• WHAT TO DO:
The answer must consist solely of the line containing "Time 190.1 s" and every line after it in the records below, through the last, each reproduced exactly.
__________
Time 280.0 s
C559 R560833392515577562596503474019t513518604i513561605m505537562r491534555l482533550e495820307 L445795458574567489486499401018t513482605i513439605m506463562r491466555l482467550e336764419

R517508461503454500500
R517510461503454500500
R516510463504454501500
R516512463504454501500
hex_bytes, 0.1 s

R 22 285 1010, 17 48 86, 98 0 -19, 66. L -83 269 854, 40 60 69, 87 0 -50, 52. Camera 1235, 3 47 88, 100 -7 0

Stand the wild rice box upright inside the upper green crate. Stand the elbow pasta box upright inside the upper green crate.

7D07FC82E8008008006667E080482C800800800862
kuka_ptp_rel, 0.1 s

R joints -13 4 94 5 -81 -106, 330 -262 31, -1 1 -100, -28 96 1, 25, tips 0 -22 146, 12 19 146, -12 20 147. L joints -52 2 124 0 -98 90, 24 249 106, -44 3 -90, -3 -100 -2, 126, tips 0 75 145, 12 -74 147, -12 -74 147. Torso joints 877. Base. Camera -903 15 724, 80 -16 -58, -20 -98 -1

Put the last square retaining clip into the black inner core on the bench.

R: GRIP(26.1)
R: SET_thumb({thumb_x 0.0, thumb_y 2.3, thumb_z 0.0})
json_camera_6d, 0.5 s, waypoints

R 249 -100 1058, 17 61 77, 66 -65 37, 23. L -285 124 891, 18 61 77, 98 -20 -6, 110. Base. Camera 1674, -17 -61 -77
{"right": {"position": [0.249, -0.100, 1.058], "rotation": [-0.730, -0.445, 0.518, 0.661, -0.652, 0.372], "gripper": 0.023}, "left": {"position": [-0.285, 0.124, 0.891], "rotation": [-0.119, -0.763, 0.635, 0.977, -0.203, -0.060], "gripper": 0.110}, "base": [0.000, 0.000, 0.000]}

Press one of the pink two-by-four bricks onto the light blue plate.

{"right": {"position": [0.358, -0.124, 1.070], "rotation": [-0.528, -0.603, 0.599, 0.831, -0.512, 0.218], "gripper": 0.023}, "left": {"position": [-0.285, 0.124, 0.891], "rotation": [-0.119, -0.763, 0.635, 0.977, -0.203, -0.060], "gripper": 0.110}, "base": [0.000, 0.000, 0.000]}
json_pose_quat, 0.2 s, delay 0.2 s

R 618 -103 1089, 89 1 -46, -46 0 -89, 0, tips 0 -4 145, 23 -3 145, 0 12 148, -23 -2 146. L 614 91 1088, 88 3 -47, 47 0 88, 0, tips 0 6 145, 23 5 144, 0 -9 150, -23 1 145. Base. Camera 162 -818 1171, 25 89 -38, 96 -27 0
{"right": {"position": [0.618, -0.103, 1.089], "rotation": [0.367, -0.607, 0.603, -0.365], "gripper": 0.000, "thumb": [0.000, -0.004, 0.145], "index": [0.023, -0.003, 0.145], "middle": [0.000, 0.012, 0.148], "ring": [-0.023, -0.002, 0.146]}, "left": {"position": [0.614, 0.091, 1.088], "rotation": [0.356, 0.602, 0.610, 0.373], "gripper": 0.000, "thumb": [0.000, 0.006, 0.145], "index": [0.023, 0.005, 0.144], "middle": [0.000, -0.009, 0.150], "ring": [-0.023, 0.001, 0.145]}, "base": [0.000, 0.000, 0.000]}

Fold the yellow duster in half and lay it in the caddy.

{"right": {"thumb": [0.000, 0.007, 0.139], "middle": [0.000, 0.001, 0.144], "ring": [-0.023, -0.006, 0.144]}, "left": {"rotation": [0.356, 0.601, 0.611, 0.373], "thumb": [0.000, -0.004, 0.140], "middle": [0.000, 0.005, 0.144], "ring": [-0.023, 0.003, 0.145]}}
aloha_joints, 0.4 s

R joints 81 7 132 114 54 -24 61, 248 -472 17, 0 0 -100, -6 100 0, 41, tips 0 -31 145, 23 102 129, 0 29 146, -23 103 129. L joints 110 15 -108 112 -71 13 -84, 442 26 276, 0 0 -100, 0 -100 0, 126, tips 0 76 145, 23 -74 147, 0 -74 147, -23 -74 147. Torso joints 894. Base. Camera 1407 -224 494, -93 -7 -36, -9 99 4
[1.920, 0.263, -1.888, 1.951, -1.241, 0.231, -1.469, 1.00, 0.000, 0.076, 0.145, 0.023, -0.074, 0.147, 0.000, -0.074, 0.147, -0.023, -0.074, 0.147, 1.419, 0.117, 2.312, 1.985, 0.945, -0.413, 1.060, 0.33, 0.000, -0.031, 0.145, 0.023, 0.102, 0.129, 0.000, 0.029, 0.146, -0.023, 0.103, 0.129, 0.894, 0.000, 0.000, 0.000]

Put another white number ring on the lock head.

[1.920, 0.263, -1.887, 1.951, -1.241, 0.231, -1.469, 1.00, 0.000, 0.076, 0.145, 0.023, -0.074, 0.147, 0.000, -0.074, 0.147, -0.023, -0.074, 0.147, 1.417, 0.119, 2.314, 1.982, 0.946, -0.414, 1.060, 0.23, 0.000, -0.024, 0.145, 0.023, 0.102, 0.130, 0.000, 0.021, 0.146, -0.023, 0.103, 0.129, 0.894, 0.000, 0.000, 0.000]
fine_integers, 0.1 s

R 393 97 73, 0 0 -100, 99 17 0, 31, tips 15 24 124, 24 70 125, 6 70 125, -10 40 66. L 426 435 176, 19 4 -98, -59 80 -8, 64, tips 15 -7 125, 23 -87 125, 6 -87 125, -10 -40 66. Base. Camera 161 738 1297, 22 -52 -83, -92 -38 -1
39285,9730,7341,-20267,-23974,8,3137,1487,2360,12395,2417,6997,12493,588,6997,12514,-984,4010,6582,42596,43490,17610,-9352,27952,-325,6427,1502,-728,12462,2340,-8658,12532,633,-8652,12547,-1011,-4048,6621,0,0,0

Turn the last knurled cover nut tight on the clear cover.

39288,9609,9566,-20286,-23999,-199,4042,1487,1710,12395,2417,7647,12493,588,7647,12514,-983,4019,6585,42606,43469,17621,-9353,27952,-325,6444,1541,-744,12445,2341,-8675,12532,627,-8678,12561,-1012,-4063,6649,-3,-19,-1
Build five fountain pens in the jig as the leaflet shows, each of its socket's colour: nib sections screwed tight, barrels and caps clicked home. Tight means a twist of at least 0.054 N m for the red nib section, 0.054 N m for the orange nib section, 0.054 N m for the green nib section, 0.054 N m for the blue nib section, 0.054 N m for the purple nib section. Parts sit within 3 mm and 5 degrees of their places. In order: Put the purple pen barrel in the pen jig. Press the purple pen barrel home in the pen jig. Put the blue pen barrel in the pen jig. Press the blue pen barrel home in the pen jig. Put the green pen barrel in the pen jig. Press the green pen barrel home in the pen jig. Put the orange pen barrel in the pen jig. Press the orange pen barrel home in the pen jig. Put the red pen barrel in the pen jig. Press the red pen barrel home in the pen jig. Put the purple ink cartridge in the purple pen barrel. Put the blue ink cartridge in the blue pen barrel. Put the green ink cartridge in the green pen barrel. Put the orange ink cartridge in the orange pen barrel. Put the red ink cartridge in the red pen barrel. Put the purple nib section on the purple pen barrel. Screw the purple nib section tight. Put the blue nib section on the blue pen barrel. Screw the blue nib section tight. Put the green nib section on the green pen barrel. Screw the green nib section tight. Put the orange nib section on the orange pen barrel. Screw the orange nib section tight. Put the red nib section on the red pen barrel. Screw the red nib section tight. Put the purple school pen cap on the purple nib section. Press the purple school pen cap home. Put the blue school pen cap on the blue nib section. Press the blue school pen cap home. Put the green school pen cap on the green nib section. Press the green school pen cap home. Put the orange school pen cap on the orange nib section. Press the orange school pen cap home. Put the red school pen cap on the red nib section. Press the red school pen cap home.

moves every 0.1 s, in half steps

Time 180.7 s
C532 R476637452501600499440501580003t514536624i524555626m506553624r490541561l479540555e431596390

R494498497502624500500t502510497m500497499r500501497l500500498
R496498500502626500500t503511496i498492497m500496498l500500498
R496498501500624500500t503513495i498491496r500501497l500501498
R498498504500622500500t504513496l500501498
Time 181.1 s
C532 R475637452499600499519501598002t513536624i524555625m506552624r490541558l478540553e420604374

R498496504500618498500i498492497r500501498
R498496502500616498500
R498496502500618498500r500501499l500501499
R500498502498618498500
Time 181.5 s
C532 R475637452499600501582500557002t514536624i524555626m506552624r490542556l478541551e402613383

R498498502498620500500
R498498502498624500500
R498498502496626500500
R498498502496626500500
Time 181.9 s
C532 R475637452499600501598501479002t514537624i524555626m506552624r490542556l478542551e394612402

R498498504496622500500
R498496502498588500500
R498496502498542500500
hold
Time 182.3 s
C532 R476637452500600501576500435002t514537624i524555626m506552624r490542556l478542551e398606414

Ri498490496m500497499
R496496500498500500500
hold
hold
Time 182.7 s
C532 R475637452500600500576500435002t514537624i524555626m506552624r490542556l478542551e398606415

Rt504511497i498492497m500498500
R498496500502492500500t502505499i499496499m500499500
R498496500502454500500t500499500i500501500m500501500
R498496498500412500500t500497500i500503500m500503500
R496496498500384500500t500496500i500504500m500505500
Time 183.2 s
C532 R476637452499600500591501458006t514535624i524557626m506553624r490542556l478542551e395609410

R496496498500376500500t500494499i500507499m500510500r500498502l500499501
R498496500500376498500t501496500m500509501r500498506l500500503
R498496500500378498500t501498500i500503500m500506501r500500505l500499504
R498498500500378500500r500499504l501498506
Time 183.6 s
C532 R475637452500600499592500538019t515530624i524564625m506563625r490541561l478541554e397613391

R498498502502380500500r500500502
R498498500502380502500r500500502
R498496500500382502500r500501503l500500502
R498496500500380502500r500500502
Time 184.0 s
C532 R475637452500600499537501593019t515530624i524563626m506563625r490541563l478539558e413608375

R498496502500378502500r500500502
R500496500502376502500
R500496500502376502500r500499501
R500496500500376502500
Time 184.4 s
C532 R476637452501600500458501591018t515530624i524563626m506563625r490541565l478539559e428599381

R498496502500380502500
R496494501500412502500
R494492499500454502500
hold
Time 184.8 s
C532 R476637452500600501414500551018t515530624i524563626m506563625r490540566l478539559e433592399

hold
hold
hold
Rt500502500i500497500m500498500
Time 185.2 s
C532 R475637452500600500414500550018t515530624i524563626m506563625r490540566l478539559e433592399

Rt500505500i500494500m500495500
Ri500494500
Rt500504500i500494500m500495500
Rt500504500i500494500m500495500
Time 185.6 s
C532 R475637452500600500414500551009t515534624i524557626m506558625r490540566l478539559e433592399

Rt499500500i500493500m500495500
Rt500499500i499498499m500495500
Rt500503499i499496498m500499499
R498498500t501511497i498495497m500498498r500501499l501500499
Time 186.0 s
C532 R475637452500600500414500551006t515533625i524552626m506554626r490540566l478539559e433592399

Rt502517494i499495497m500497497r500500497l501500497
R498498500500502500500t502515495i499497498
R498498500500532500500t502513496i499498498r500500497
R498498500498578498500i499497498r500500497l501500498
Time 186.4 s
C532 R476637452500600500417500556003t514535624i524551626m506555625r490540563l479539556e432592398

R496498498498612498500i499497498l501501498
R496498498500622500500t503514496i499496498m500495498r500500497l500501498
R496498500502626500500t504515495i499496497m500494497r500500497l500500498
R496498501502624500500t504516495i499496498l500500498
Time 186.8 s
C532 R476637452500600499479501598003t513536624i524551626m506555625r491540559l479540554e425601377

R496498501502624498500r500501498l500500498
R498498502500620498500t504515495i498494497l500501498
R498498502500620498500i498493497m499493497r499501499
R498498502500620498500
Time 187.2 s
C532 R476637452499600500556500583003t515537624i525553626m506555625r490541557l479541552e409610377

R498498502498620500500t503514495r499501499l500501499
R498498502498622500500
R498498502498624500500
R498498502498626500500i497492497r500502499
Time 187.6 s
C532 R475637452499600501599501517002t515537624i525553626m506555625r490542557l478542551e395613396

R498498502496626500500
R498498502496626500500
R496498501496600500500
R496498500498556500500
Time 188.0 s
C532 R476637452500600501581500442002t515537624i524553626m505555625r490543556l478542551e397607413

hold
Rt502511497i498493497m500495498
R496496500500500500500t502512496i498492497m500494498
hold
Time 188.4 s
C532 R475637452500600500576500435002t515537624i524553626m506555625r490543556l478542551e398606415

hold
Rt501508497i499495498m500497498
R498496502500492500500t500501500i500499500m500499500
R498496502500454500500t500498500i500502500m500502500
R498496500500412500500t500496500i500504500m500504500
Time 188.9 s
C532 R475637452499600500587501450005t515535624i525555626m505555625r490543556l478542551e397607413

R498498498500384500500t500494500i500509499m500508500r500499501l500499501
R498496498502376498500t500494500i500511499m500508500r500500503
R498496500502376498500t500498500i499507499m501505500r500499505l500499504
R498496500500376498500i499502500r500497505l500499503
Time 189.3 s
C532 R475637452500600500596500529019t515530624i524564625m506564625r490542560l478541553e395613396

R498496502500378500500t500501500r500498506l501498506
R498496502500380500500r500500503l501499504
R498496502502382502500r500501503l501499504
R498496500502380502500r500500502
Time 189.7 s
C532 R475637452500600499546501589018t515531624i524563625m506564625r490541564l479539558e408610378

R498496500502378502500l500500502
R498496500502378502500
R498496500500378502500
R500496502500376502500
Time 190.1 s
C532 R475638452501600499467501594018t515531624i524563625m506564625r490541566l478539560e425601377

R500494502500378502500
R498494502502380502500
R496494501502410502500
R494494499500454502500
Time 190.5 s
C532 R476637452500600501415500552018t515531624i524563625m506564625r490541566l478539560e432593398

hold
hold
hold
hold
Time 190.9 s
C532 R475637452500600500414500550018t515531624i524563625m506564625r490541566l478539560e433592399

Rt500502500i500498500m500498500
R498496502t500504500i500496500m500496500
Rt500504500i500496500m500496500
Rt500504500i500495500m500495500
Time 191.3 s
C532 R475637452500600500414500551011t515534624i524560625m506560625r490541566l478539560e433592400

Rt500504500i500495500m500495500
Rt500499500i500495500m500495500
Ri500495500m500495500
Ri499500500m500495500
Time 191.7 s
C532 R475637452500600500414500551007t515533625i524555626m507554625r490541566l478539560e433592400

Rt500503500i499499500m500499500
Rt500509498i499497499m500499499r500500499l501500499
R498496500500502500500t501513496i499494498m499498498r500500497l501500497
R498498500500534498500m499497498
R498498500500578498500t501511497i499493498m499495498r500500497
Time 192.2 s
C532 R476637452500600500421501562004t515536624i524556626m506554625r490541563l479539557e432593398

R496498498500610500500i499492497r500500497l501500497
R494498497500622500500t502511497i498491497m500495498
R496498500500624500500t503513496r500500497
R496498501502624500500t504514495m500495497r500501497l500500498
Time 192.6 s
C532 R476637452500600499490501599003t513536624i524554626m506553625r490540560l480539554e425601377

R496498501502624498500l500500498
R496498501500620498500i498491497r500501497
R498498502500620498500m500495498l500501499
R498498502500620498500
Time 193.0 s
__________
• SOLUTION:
Time 190.1 s
C532 R475638452501600499467501594018t515531624i524563625m506564625r490541566l478539560e425601377

R500494502500378502500
R498494502502380502500
R496494501502410502500
R494494499500454502500
Time 190.5 s
C532 R476637452500600501415500552018t515531624i524563625m506564625r490541566l478539560e432593398

hold
hold
hold
hold
Time 190.9 s
C532 R475637452500600500414500550018t515531624i524563625m506564625r490541566l478539560e433592399

Rt500502500i500498500m500498500
R498496502t500504500i500496500m500496500
Rt500504500i500496500m500496500
Rt500504500i500495500m500495500
Time 191.3 s
C532 R475637452500600500414500551011t515534624i524560625m506560625r490541566l478539560e433592400

Rt500504500i500495500m500495500
Rt500499500i500495500m500495500
Ri500495500m500495500
Ri499500500m500495500
Time 191.7 s
C532 R475637452500600500414500551007t515533625i524555626m507554625r490541566l478539560e433592400

Rt500503500i499499500m500499500
Rt500509498i499497499m500499499r500500499l501500499
R498496500500502500500t501513496i499494498m499498498r500500497l501500497
R498498500500534498500m499497498
R498498500500578498500t501511497i499493498m499495498r500500497
Time 192.2 s
C532 R476637452500600500421501562004t515536624i524556626m506554625r490541563l479539557e432593398

R496498498500610500500i499492497r500500497l501500497
R494498497500622500500t502511497i498491497m500495498
R496498500500624500500t503513496r500500497
R496498501502624500500t504514495m500495497r500501497l500500498
Time 192.6 s
C532 R476637452500600499490501599003t513536624i524554626m506553625r490540560l480539554e425601377

R496498501502624498500l500500498
R496498501500620498500i498491497r500501497
R498498502500620498500m500495498l500501499
R498498502500620498500
Time 193.0 s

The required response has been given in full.